Israeli civil servant

Haim Yisraeli (חיים ישראלי;‎ 1927 – 7 June 2011) was a senior Israeli civil servant.

== Biography ==
Yisraeli was born in 1927 in the town of Motal in Belarus (then part of Poland). He was named after his uncle Rabbi Meir Haim Dolenko (1882–1917), the rabbi of Motal (who died in his prime during the First World War from typhus).

Following the Soviet annexation of Eastern Poland, Yisraeli's family was exiled to Kazakhstan and, as a result, his family avoided the fate of the majority of the Jewish residents of the town whom were murdered by the Nazis during World War II. Following the war, the family received permission to move to Poland and, soon afterwards, they contacted the Berihah network. They subsequently reached a transit camp in Germany, where Yisraeli met his future wife, Sarah. From the transit camp, the family managed to flee to Mandate Palestine.

After Yisraeli arrived in Palestine, which was later to become the State of Israel, he was not drafted to the IDF for health reasons.
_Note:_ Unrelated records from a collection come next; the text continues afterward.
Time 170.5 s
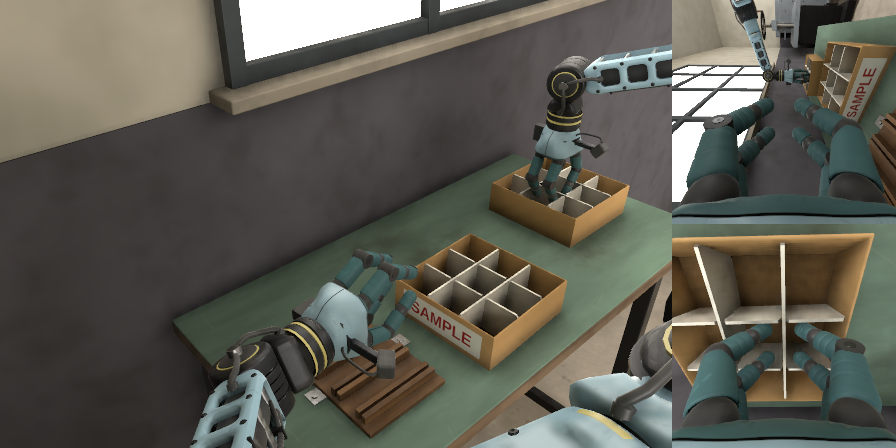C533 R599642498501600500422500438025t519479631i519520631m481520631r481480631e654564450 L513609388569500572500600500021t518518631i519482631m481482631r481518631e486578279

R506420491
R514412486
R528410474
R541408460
As a result, he was initially assigned to work temporarily in the archive of the Prime Minister's Office. He later managed to convince the doctors in the IDF recruiting office to enlist him, and, in 1950, he was sent to work, as part of his military service, in the Israeli Ministry of Defense.

Yisraeli became a close aide of Nehemia Argov, the military Adjutant of the Defense Minister and first Prime Minister, David Ben-Gurion, and, during his career, he worked in the service of 14 defense ministers.

Yisraeli's autobiography was published in 2005.

== Awards ==
- In 1998, Yisraeli won the Israel Prize, for his special contribution to society and state, presented during the 50th Independence Day celebrations in Israel.